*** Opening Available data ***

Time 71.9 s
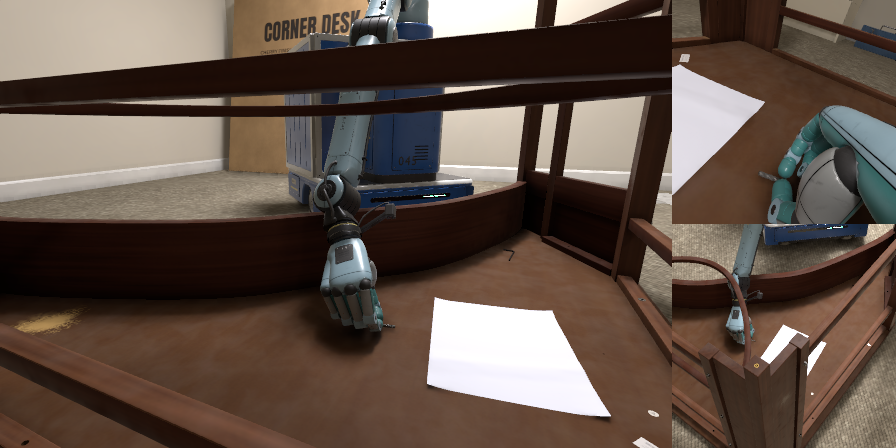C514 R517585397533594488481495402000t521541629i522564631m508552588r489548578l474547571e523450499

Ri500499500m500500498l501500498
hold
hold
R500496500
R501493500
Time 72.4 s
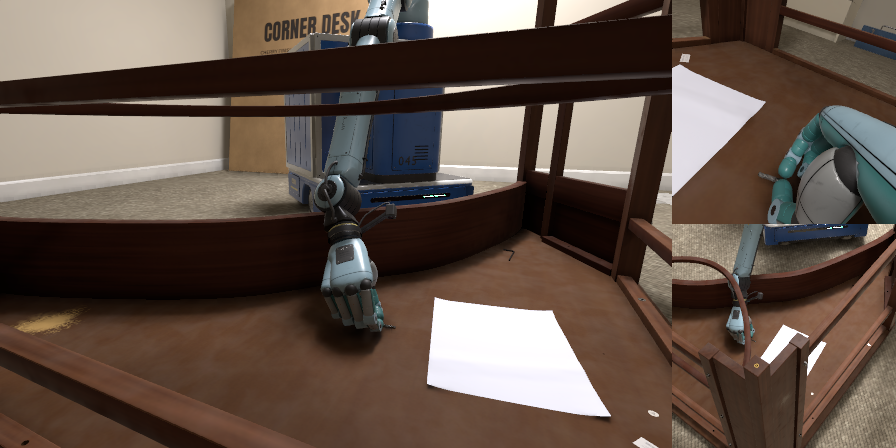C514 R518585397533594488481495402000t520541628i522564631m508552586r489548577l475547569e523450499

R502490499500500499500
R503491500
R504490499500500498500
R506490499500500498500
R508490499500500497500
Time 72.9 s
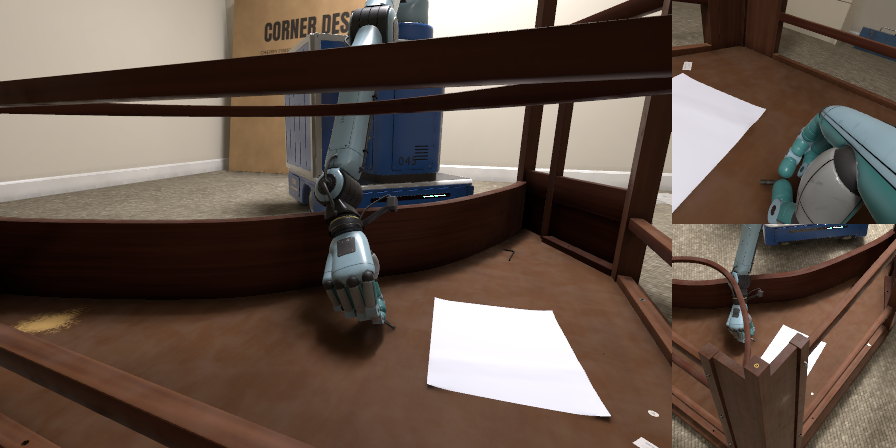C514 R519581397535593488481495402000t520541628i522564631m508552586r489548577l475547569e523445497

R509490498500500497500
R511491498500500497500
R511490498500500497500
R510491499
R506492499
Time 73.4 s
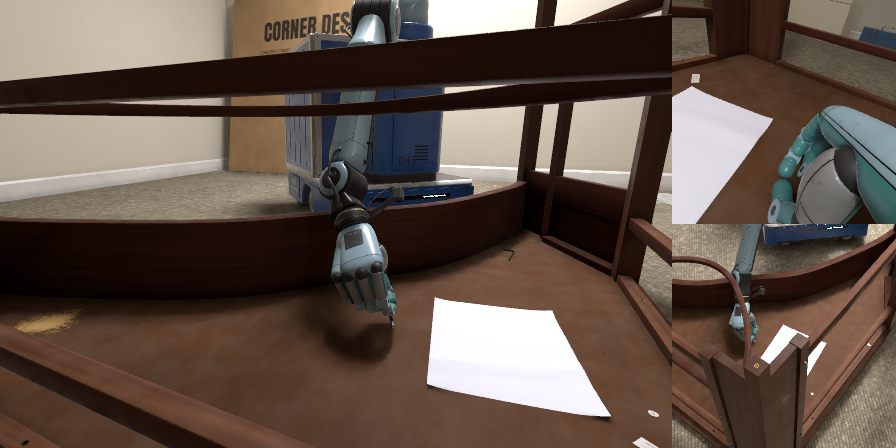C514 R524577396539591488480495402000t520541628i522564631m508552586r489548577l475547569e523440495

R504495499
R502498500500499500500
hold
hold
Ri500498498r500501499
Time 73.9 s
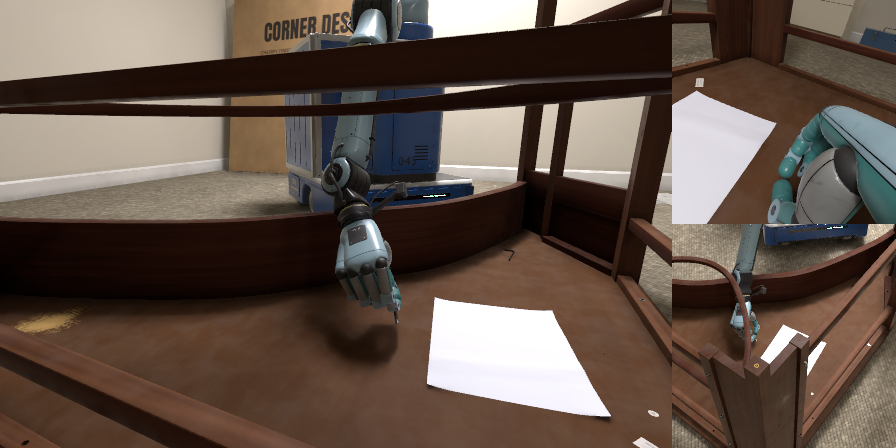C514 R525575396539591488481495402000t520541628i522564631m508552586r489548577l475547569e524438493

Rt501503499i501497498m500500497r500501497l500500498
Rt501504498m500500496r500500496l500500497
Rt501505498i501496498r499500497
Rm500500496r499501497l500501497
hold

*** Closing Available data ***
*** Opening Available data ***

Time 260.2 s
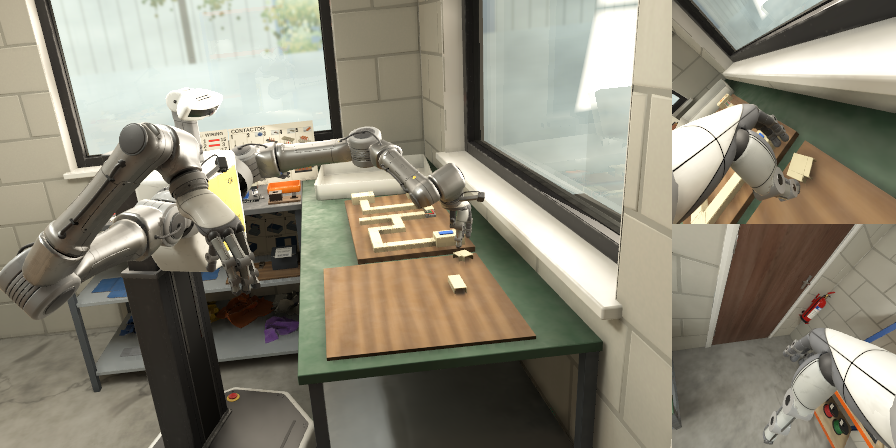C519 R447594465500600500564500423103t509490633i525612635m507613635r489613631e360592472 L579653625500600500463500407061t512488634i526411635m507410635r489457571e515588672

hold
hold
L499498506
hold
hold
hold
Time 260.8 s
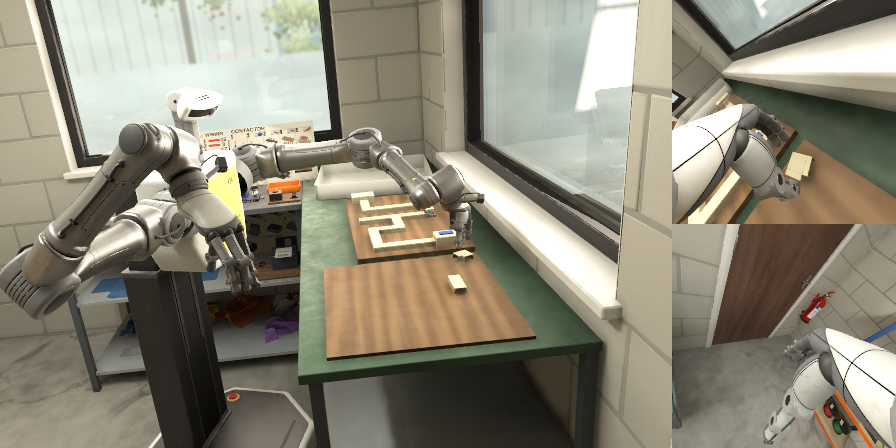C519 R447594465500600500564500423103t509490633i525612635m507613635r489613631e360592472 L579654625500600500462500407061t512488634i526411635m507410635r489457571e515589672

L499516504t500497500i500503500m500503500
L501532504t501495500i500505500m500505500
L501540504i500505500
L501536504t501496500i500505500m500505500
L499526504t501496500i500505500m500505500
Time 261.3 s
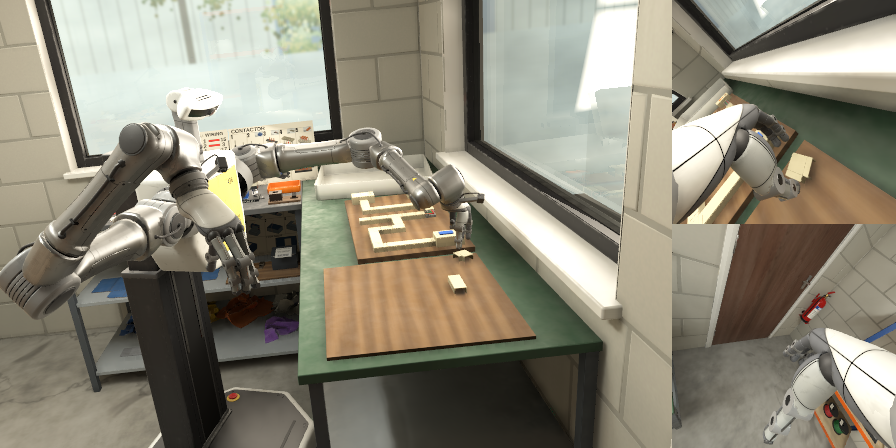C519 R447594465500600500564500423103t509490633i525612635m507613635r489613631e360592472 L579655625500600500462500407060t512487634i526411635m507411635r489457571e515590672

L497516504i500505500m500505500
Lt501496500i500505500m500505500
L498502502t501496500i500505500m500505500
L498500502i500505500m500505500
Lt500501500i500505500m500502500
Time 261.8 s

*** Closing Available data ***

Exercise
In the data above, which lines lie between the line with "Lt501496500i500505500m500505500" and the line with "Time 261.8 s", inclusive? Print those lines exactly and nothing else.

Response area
Lt501496500i500505500m500505500
L498502502t501496500i500505500m500505500
L498500502i500505500m500505500
Lt500501500i500505500m500502500
Time 261.8 s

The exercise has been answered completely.